Just recently, AT announced a MOU signed with Inmarsat to commercialise the IDRS. This will be an exciting development to watch. Whether or not, it will contribute to FY17 revenue will really depends on the rate of commercialising this new product. Just like any first of its kind product, this will give AT an early mover advantage into this market. Furthermore, if this is patented (I’m not sure if the AT is intending to) it strengthens their market share in the market.
4) Disposal of Addvalue Communications Pte Ltd
The planned disposal of AVC was announced in 2014, but the deal has since been delayed till today. The disposal price is a cash offer of $308 million dollars. If successful, this should help improve AT’s balance sheet and give it enough cash to further expand their operations.
5) Restructuring efforts
AT is trying to restructure their business model to include avenues for recurring income from airtime etc. This should provide some stability to earnings in the future.
They will be focusing more on emerging markets like China.

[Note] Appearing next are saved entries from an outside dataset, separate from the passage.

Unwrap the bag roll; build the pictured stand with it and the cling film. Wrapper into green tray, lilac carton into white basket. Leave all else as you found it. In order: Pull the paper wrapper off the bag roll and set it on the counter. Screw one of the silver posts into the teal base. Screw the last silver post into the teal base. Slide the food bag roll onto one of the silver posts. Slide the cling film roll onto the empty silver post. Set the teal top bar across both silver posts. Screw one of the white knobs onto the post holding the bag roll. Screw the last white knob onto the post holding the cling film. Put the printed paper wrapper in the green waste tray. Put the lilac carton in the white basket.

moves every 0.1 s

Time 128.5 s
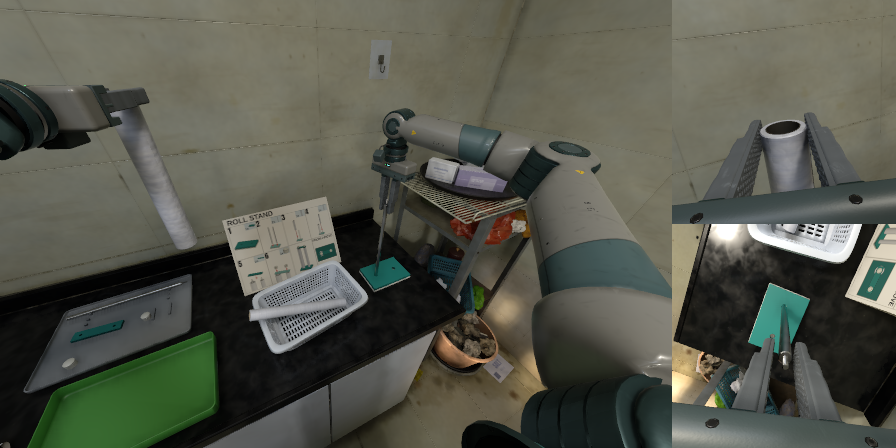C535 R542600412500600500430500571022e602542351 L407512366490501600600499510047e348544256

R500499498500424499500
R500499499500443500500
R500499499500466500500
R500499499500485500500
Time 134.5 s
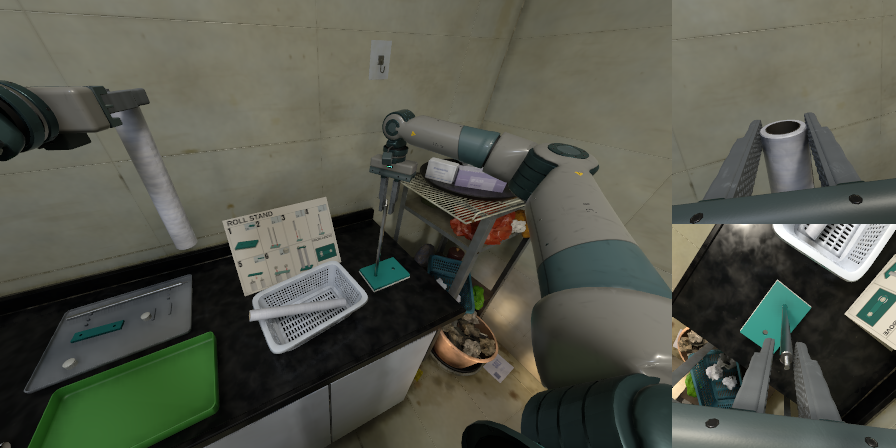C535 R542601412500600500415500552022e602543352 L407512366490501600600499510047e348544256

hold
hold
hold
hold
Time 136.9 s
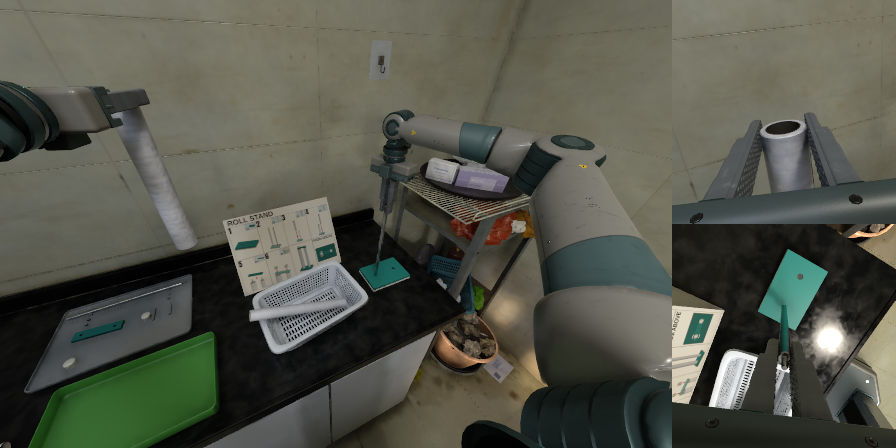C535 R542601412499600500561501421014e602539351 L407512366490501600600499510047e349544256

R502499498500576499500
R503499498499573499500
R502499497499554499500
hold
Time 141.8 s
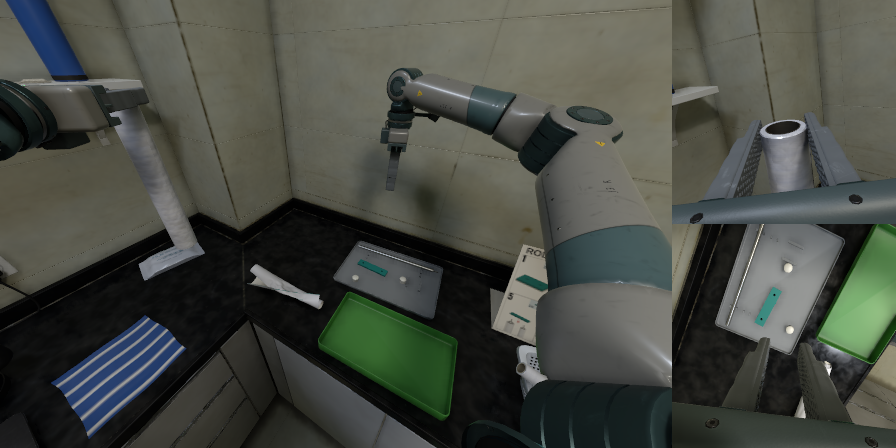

I feel AT is company that is daring in their approach and not afraid to fail. Being the one of the few listed company in Singapore to venture into the space and satellite industry in 2006 is certainly a bold move. On many occasions, the management have also shown that the company is capable of innovating new products. Although for many years their earnings and balance sheet have not been outstanding, the current list of catalysts should benefit AT favourably in the near future.
AT is currently trading at $0.037, which is around the lowest it ever recorded in its entire listing history. (Lowest was about 0.027). Of course, that doesn’t mean that the stock cannot continue to go down and eventually hit 0. However, given the limited downside risk and the upside potential. This could be a favourable entry point. However, I would still prefer to wait for the upcoming earnings report for more earnings stability before taking any decision. If I am going into this one. It should be a long position. Ultimately, the appreciation of the company stock price on the stock market is more often marked by the increase in earnings. Will Addvalue Tech eventually turnaround their company? Only time will tell.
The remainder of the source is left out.